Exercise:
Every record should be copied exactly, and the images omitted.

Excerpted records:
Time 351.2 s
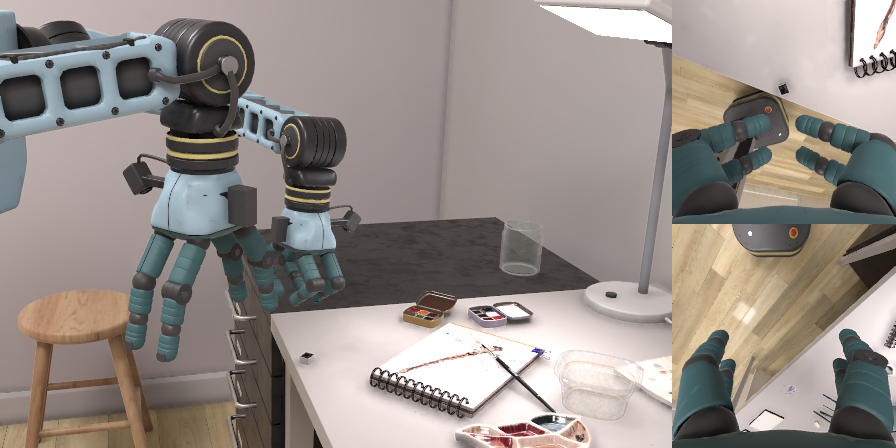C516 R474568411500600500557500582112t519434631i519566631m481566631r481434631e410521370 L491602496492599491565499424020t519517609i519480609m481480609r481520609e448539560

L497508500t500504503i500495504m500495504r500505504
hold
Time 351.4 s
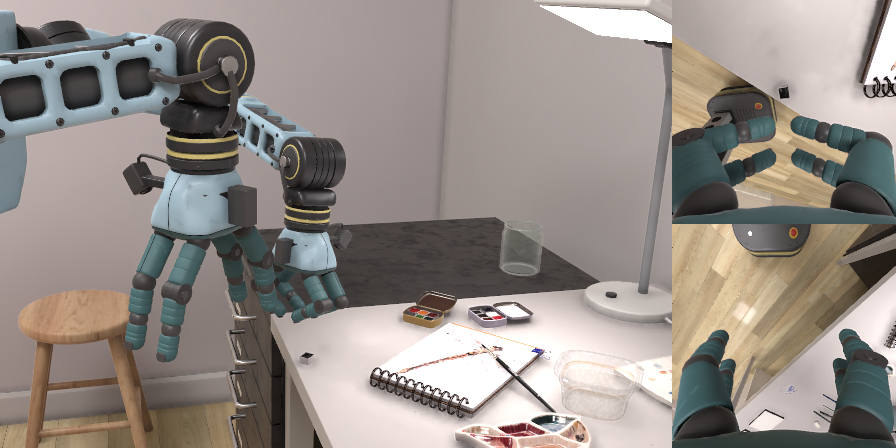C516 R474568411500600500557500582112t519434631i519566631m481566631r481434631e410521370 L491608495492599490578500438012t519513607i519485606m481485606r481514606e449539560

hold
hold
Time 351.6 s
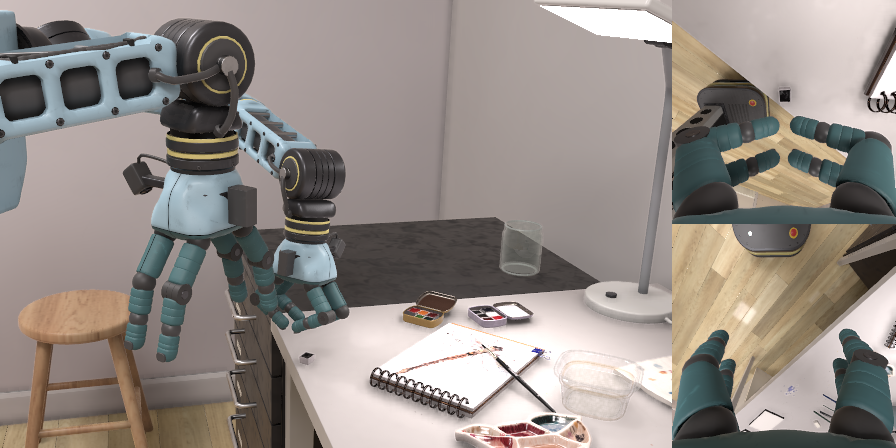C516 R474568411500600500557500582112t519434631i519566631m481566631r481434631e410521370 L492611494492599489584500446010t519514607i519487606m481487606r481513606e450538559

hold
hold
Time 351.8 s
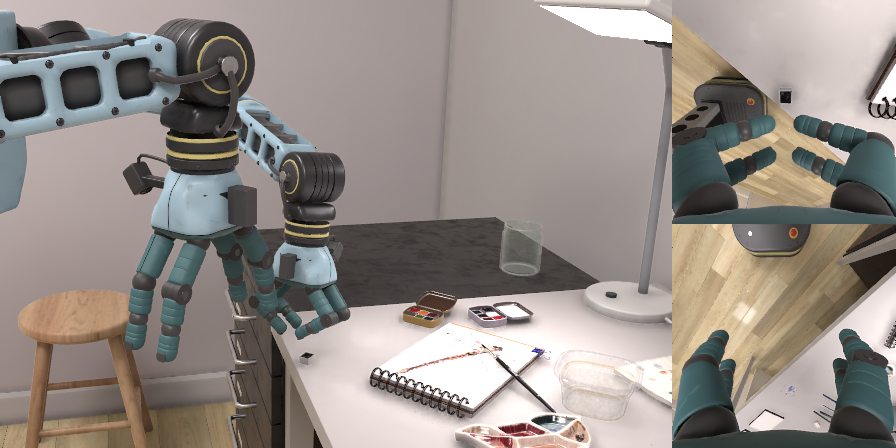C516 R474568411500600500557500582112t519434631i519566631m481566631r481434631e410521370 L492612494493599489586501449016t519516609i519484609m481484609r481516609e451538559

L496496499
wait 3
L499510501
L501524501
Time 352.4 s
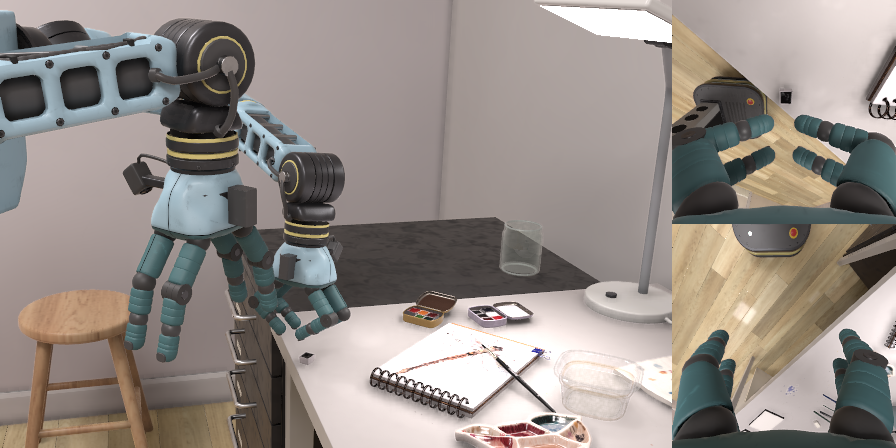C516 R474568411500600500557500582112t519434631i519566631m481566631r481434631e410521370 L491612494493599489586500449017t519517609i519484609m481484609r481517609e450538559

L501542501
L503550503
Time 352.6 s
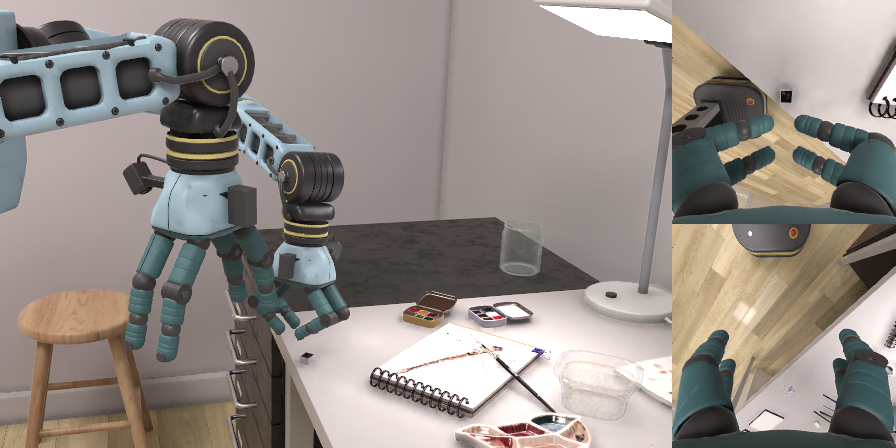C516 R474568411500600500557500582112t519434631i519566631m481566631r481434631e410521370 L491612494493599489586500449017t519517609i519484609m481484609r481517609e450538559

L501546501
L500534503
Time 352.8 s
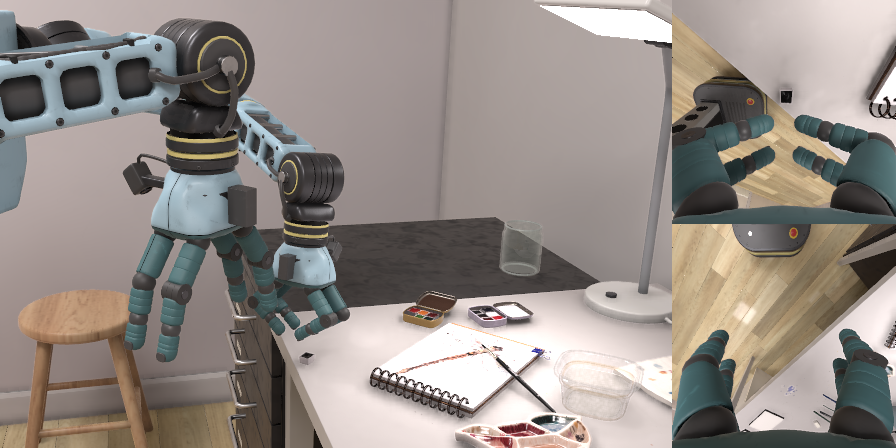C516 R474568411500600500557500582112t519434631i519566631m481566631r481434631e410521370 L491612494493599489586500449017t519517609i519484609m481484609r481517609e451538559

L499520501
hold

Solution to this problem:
Time 351.2 s
C516 R474568411500600500557500582112t519434631i519566631m481566631r481434631e410521370 L491602496492599491565499424020t519517609i519480609m481480609r481520609e448539560

L497508500t500504503i500495504m500495504r500505504
hold
Time 351.4 s
C516 R474568411500600500557500582112t519434631i519566631m481566631r481434631e410521370 L491608495492599490578500438012t519513607i519485606m481485606r481514606e449539560

hold
hold
Time 351.6 s
C516 R474568411500600500557500582112t519434631i519566631m481566631r481434631e410521370 L492611494492599489584500446010t519514607i519487606m481487606r481513606e450538559

hold
hold
Time 351.8 s
C516 R474568411500600500557500582112t519434631i519566631m481566631r481434631e410521370 L492612494493599489586501449016t519516609i519484609m481484609r481516609e451538559

L496496499
wait 3
L499510501
L501524501
Time 352.4 s
C516 R474568411500600500557500582112t519434631i519566631m481566631r481434631e410521370 L491612494493599489586500449017t519517609i519484609m481484609r481517609e450538559

L501542501
L503550503
Time 352.6 s
C516 R474568411500600500557500582112t519434631i519566631m481566631r481434631e410521370 L491612494493599489586500449017t519517609i519484609m481484609r481517609e450538559

L501546501
L500534503
Time 352.8 s
C516 R474568411500600500557500582112t519434631i519566631m481566631r481434631e410521370 L491612494493599489586500449017t519517609i519484609m481484609r481517609e451538559

L499520501
hold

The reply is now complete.